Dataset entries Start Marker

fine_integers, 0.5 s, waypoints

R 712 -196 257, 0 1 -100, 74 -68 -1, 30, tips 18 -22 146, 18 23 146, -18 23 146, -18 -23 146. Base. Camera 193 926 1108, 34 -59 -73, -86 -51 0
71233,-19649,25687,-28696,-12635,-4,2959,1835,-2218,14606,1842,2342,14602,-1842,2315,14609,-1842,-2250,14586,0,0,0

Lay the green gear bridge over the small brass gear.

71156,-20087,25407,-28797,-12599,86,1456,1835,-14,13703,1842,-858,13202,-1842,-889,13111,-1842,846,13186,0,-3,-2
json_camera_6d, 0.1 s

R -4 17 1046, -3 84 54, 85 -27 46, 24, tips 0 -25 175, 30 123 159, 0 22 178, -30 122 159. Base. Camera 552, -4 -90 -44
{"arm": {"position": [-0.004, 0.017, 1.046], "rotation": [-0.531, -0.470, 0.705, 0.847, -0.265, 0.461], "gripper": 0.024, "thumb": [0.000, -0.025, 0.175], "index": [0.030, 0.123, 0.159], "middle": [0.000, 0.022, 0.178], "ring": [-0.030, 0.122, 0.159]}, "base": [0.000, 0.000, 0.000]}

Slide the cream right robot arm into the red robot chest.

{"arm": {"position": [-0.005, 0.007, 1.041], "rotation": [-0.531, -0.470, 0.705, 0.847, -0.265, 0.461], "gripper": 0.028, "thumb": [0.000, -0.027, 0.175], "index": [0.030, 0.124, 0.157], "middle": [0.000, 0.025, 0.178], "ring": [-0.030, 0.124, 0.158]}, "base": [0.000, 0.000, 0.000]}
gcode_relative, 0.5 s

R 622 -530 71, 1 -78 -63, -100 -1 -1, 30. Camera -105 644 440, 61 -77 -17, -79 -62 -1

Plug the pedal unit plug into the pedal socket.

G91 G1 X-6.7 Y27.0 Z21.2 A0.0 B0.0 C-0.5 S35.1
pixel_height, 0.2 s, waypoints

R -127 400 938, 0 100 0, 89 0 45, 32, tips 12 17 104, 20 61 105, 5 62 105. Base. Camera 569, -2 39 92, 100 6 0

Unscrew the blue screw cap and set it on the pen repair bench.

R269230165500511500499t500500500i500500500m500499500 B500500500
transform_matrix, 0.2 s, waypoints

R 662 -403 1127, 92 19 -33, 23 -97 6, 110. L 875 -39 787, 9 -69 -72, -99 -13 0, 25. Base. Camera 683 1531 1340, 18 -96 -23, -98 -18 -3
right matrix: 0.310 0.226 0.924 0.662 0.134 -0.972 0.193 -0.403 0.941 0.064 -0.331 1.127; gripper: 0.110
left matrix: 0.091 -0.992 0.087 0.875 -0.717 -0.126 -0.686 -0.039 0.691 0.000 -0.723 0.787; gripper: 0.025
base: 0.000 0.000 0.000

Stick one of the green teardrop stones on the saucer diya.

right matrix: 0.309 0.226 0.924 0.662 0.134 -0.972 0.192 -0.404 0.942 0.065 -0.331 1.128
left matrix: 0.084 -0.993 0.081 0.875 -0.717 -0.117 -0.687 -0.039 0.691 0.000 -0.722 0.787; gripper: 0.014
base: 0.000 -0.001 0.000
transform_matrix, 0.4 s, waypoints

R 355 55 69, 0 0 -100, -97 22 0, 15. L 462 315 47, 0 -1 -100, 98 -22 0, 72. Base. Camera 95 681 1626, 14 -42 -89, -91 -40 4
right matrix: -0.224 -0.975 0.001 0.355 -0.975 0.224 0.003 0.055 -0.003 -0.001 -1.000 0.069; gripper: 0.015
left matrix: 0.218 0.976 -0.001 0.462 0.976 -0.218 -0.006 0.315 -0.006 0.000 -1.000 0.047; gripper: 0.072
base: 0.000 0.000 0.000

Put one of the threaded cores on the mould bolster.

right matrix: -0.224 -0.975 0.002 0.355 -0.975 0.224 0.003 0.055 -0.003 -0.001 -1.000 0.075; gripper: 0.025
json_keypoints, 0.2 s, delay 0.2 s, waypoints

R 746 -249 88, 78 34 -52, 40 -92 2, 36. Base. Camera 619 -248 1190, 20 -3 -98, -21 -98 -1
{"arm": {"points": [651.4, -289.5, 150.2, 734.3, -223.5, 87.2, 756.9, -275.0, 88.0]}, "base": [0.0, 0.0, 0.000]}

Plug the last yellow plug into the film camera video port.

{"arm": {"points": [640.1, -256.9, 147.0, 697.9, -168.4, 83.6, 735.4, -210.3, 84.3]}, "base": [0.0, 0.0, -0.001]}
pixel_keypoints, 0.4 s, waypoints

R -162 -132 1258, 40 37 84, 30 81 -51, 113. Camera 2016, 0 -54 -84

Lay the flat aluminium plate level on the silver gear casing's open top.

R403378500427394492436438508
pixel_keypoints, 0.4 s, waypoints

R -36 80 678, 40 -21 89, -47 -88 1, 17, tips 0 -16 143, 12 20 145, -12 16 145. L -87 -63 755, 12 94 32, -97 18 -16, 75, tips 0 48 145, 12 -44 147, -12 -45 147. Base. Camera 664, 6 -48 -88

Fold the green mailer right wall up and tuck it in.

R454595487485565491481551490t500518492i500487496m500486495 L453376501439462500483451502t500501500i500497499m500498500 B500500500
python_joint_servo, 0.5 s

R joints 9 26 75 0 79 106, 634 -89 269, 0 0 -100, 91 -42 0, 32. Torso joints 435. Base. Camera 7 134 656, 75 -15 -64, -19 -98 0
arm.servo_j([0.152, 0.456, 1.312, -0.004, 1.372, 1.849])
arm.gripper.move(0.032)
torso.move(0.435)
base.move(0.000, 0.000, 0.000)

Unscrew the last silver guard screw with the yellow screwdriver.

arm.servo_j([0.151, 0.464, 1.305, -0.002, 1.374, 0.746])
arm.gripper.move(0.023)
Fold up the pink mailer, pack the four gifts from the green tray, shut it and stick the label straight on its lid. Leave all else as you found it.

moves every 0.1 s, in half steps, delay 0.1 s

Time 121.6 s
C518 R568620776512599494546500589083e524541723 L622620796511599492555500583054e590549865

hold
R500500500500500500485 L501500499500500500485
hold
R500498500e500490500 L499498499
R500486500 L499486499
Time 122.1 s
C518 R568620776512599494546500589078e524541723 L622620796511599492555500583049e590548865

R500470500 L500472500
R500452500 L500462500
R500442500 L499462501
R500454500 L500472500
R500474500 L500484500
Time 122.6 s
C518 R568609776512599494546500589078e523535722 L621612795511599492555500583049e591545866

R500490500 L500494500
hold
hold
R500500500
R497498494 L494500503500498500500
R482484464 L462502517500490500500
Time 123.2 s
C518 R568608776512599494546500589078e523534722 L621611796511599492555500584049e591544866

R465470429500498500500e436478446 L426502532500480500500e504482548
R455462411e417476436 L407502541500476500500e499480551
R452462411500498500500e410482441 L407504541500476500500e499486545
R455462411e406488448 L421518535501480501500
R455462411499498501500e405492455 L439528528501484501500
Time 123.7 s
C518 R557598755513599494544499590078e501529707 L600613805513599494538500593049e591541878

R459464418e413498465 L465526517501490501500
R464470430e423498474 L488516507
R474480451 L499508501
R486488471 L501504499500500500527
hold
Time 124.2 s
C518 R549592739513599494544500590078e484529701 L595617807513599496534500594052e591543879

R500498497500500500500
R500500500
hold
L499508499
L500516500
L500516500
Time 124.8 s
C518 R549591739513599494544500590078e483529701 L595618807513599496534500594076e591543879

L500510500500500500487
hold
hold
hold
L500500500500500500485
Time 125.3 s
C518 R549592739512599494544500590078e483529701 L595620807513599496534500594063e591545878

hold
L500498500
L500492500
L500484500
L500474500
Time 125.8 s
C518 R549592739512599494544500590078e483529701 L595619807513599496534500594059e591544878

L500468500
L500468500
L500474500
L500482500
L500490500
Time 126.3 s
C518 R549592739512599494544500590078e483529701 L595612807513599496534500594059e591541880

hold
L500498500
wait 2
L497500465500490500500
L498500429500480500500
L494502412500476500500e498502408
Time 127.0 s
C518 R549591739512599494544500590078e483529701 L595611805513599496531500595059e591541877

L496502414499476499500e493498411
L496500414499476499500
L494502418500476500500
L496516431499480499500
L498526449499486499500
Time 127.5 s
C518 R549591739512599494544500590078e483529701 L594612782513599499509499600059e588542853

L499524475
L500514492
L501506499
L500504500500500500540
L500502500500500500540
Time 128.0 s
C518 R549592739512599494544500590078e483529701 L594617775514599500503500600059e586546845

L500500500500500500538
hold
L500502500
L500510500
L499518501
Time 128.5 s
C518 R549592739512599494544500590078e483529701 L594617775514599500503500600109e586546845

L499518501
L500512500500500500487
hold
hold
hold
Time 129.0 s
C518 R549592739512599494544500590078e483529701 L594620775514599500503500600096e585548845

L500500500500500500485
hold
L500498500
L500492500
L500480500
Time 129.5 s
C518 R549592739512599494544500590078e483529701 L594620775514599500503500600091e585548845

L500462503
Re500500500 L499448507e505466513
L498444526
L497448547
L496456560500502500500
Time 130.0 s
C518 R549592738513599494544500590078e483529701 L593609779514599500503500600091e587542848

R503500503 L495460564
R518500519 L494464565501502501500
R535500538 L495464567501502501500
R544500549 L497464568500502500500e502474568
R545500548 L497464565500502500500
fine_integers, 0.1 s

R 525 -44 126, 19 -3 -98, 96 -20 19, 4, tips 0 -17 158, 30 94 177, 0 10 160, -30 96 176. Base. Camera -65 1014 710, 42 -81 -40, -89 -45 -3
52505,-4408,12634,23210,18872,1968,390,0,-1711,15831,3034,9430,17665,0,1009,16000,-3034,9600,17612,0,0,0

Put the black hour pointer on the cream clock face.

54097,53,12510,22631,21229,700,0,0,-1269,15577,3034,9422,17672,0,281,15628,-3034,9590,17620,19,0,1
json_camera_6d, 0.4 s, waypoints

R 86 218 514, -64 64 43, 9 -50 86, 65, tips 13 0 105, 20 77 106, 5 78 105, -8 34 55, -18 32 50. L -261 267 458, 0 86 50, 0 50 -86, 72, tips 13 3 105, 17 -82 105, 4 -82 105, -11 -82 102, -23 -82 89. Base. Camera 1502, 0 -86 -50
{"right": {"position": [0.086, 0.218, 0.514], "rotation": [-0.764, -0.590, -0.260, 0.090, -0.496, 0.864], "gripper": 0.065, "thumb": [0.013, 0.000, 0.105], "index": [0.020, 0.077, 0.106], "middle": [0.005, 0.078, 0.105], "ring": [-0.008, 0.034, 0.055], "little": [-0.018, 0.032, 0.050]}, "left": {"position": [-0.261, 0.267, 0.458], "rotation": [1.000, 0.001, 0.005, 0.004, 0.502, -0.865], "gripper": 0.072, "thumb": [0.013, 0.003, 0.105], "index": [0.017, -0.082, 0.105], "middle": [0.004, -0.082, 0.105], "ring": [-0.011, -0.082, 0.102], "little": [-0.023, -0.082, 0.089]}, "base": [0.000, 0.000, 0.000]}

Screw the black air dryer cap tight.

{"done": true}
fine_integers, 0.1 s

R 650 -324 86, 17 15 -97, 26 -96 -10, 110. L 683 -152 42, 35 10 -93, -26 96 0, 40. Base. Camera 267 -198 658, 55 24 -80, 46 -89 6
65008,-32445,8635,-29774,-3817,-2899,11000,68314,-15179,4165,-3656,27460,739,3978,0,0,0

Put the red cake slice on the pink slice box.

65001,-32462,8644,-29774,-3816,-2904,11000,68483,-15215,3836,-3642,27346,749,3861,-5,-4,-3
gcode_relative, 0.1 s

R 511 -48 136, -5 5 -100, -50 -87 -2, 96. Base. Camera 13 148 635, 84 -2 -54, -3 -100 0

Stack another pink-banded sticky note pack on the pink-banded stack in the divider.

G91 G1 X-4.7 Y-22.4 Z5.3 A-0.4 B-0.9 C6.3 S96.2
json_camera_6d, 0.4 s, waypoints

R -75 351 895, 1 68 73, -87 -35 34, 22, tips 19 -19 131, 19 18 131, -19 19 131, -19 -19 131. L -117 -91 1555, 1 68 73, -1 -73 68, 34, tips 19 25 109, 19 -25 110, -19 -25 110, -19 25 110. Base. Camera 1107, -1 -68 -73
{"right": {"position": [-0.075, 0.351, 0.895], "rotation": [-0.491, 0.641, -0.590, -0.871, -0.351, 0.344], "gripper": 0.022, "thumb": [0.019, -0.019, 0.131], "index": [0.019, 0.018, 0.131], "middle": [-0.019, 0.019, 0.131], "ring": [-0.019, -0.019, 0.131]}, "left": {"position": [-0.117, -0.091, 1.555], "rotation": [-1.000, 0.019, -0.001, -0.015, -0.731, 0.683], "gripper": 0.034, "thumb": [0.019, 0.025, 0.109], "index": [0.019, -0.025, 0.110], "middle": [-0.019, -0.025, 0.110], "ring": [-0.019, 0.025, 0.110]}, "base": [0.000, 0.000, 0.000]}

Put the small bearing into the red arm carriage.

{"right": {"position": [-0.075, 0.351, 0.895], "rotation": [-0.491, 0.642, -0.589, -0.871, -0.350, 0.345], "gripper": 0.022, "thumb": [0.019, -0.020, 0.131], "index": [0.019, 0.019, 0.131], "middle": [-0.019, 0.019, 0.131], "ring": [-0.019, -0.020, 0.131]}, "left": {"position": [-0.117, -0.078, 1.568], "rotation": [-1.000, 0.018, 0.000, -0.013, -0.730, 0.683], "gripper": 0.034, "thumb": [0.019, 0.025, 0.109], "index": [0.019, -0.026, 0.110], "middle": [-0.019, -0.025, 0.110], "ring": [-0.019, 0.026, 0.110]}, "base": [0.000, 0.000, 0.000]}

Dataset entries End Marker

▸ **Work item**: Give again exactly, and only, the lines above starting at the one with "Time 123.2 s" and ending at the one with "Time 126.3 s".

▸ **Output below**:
Time 123.2 s
C518 R568608776512599494546500589078e523534722 L621611796511599492555500584049e591544866

R465470429500498500500e436478446 L426502532500480500500e504482548
R455462411e417476436 L407502541500476500500e499480551
R452462411500498500500e410482441 L407504541500476500500e499486545
R455462411e406488448 L421518535501480501500
R455462411499498501500e405492455 L439528528501484501500
Time 123.7 s
C518 R557598755513599494544499590078e501529707 L600613805513599494538500593049e591541878

R459464418e413498465 L465526517501490501500
R464470430e423498474 L488516507
R474480451 L499508501
R486488471 L501504499500500500527
hold
Time 124.2 s
C518 R549592739513599494544500590078e484529701 L595617807513599496534500594052e591543879

R500498497500500500500
R500500500
hold
L499508499
L500516500
L500516500
Time 124.8 s
C518 R549591739513599494544500590078e483529701 L595618807513599496534500594076e591543879

L500510500500500500487
hold
hold
hold
L500500500500500500485
Time 125.3 s
C518 R549592739512599494544500590078e483529701 L595620807513599496534500594063e591545878

hold
L500498500
L500492500
L500484500
L500474500
Time 125.8 s
C518 R549592739512599494544500590078e483529701 L595619807513599496534500594059e591544878

L500468500
L500468500
L500474500
L500482500
L500490500
Time 126.3 s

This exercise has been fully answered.